Heather Writer, mother, wife, and breadwinner. I love to run, but running doesn't love me, so I'm switching to my low-impact bike.
Fitness Minutes: (2,211)
6/15/12 1:04 P
The duration and the intensity of the run is what really matters most. We know the duration is 1 hour but we don't know the intensity. If she is running at a very high intensity then 1 hour is totally not necessary for good health and may be dangerous. If she is running at a pace that is barely above walking speed then that might be fine for 1 hour but I still wouldn't recommend it for 1 hour. I'd say 10-15 minutes for high intensity, 15-25 for moderate, and 25-40 minutes for lower intensity.

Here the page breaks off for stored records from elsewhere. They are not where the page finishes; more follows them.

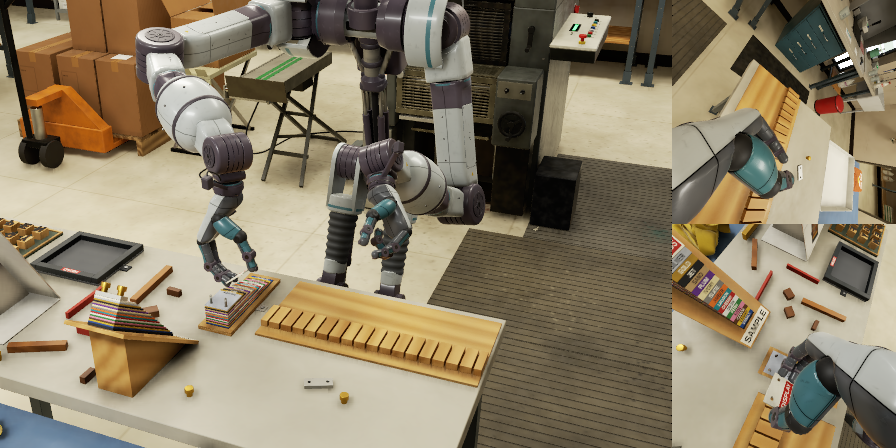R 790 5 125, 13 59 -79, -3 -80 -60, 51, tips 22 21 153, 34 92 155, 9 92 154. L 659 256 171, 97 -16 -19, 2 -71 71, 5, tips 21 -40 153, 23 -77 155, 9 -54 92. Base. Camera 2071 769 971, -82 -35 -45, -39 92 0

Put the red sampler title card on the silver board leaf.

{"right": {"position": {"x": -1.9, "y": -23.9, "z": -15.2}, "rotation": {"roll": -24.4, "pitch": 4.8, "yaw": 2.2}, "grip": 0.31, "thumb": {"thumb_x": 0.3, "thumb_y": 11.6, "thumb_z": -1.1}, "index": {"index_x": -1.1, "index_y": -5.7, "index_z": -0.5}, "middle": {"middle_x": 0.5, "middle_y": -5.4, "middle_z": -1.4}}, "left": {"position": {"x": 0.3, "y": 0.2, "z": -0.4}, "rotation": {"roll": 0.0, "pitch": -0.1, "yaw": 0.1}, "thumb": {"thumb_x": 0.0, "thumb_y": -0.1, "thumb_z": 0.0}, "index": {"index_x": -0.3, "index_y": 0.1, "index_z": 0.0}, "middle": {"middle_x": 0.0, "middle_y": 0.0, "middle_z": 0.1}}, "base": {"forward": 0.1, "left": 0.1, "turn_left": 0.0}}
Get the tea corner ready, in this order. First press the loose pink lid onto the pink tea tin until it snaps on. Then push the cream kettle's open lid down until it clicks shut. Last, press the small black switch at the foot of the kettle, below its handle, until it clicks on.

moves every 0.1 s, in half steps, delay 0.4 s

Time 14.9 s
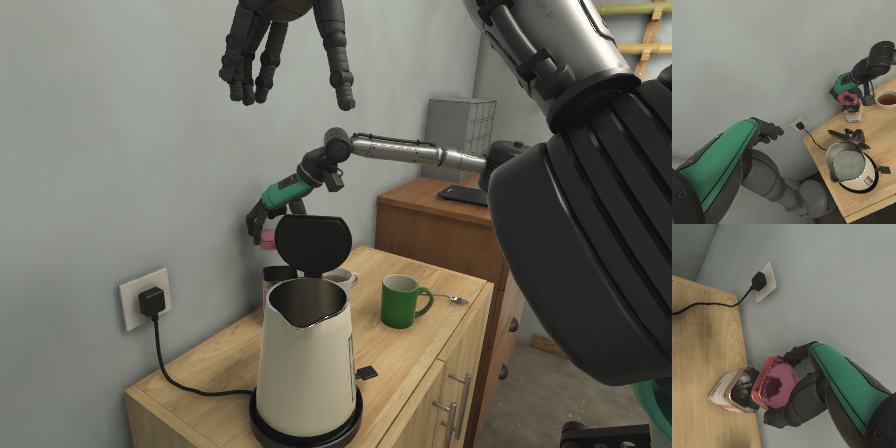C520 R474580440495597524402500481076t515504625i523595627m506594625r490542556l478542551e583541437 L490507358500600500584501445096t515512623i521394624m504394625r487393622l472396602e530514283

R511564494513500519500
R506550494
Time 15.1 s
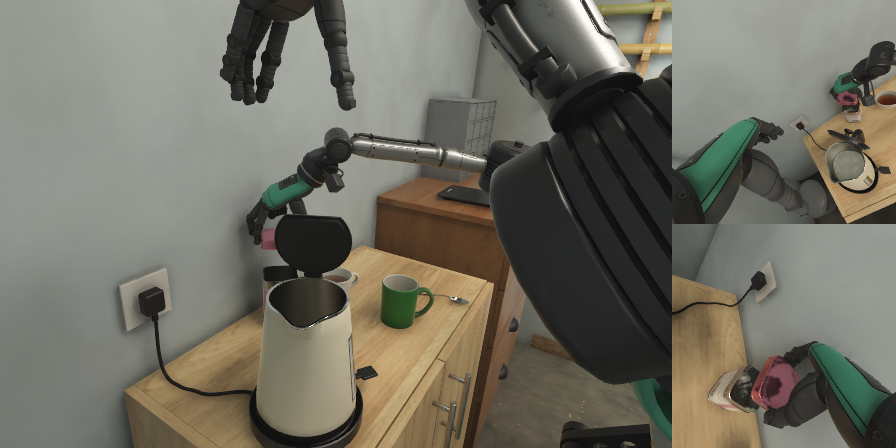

Fitness Minutes: (126,948)
6/15/12 12:28 P
If you've all tried to talk to the mother and nothing's happening, something more has to happen. It says a lot when the boyfriend doesn't want you to take them for a walk and gets upset; that's weird and controlling. It's NOT acceptable. He's forcing her to run as punishment!! This isn't exercise or just for fun!
It sounds like the 9 year old and the mother have witnessed this so it's not just her word against is. And even if it is, that doesn't mean that it doesn't need to change, or be reported. If the mother's not going to do anything, talk to the father. Someone has to protect her; she's a child.
Fitness Minutes: (1,443)
6/15/12 10:54 A
She's not new to being active, but she is new to running I try to take them walking once a week on their father's week (their mother won't let me take them because her boyfriend gets upset). BUT, we take breaks every few minutes or as needed and we take water bottles and a bag of non-buttered popcorn and sunflower seeds. Where as here, she told me she didn't get any breaks. In addition, we go walking, not running.
We've all tried talking to her mother, but everything goes back to her boyfriend. She gets upset and looks at us as attacking her, even though we just tell her "this is what we've heard, and we are worried about the girls, we just wanted to bring it to your attention in case you weren't aware of it." They have a child together, about 3 years old. And he treats my three nieces (12, 9, and 3 - the two three year olds are 10 months apart) completely different from his own child, especially the older one. She said she had to run because her half-sister told the mother's boyfriend that she (the 12 year old) didn't do the chores, and of course the boyfriend always takes his own kid's side, whether or not it's really the truth.
If she could stop to take breaks every five or ten minutes, it'd be *a little* more acceptable - though I dont think he has any place to FORCE her to go running on a treadmill.
6/15/12 10:37 A
Whether it's too much depends on what kind of shape she's in. If she's new to running then an hour is definitely too long. At 12 I swam competitively year around and had practice 2 hours a day 6 days a week. I'd run 30-60 min during 1 month that we had off.
I'd be really concerned that her mother's boyfriend is forcing her to exercise for long periods of time. Her father definitely needs to speak to her mother.
Fitness Minutes: (1,443)
6/15/12 10:28 A
Does anyone know how long of time is safe for a kid to run on a treadmill? The reason I ask is, my niece recently told me her mother's boyfriend (she and her sisters go back and forth between their mother's and father's houses every week) made her run on the treadmill for an hour without stopping. I am a little worried about it. I don't know about her, but I know I cant run for more than a few minutes at a time - maybe half a mile or a little over at the most, because I start to feel like my throat is closing up. She's active - she would swim all day if the pool was open all day and she plays basketball. She's 12 and I don't know how tall she is, but she's a little shorter than me and I'm 5'4"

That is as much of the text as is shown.